Kerentanan keamanan telah diungkapkan dalam Xerox Versalink C7025 Printer Multifungsi (MFP) yang dapat memungkinkan penyerang untuk menangkap kredensial otentikasi melalui serangan pass-back melalui Lightweight Directory Access Protocol (LDAP) dan Layanan SMB/FTP.
“Serangan gaya pass-back ini memanfaatkan kerentanan yang memungkinkan aktor jahat untuk mengubah konfigurasi MFP dan menyebabkan perangkat MFP mengirim kredensial otentikasi kembali ke aktor jahat,” kata peneliti keamanan Rapid7 Deral Heiland.
“Jika aktor jahat dapat berhasil memanfaatkan masalah ini, itu akan memungkinkan mereka untuk menangkap kredensial untuk Windows Active Directory. Ini berarti mereka kemudian dapat bergerak secara lateral dalam lingkungan organisasi dan membahayakan server Windows dan sistem file penting lainnya.”
Kerentanan yang diidentifikasi, yang memengaruhi versi firmware 57.69.91 dan sebelumnya, tercantum di bawah ini –
Eksploitasi yang berhasil dari CVE-2024-12510 dapat memungkinkan informasi otentikasi diarahkan ke server nakal, berpotensi mengekspos kredensial. Namun, ini mengharuskan penyerang untuk mendapatkan akses ke halaman konfigurasi LDAP dan bahwa LDAP digunakan untuk otentikasi.
CVE-2024-12511, Demikian juga, memungkinkan aktor jahat untuk mendapatkan akses ke konfigurasi buku alamat pengguna untuk memodifikasi alamat IP SMB atau server FTP dan membuatnya menunjuk ke host di bawah kendali mereka, menyebabkan kredensial otentikasi SMB atau FTP ditangkap untuk ditangkap untuk ditangkap untuk ditangkap untuk ditangkap untuk ditangkap untuk ditangkap untuk ditangkap untuk ditangkap untuk ditangkap untuk ditangkap untuk ditangkap oleh SMB atau FTP untuk ditangkap Selama operasi pemindaian file.

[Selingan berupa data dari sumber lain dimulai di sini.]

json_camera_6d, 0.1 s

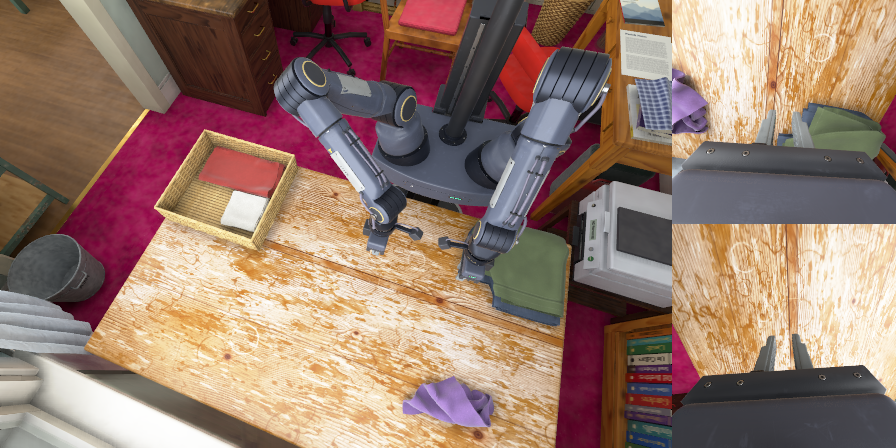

“Agar serangan ini berhasil, penyerang memerlukan fungsi pemindaian SMB atau FTP untuk dikonfigurasi dalam buku alamat pengguna, serta akses fisik ke konsol printer atau akses ke konsol kontrol jarak jauh melalui antarmuka web,” Heiland mencatat . “Ini mungkin memerlukan akses admin kecuali jika akses tingkat pengguna ke konsol kontrol jarak jauh telah diaktifkan.”
Mengikuti pengungkapan yang bertanggung jawab pada 26 Maret 2024, kerentanan tersebut ditangani sebagai bagian dari Paket Layanan 57.75.53 yang dirilis akhir bulan lalu untuk printer seri Versalink C7020, 7025, dan 7030.
Jika penambalan segera bukanlah opsi, pengguna disarankan untuk menetapkan kata sandi yang kompleks untuk akun admin, hindari menggunakan akun otentikasi Windows yang memiliki hak istimewa yang ditinggikan, dan nonaktifkan konsol kontrol jarak jauh untuk pengguna yang tidak terau otentikasi.
Perkembangan ini terjadi ketika pendiri dan CEO Specular Peyton Smith merinci kerentanan injeksi SQL yang tidak authenticated yang mempengaruhi perangkat lunak layanan kesehatan yang banyak digunakan bernama HealthStream MSOW (CVE-2024-56735) yang dapat mengarah pada kompromi database penuh, yang memungkinkan aktor ancaman untuk mengakses data sensitif 23 dari 23 Organisasi perawatan kesehatan dari internet publik.
Perusahaan itu mengatakan mengidentifikasi 50 contoh dari contoh MSOW yang terpapar Internet, di mana 23 rentan terhadap kekurangan keamanan.
Kerentanan dapat memungkinkan “seluruh database dapat dikembalikan dalam band, yang berarti penyerang dapat mengambil konten basis data plaintext dalam respons HTTP dari muatan HTTP injeksi SQL yang dibuat,” kata Smith.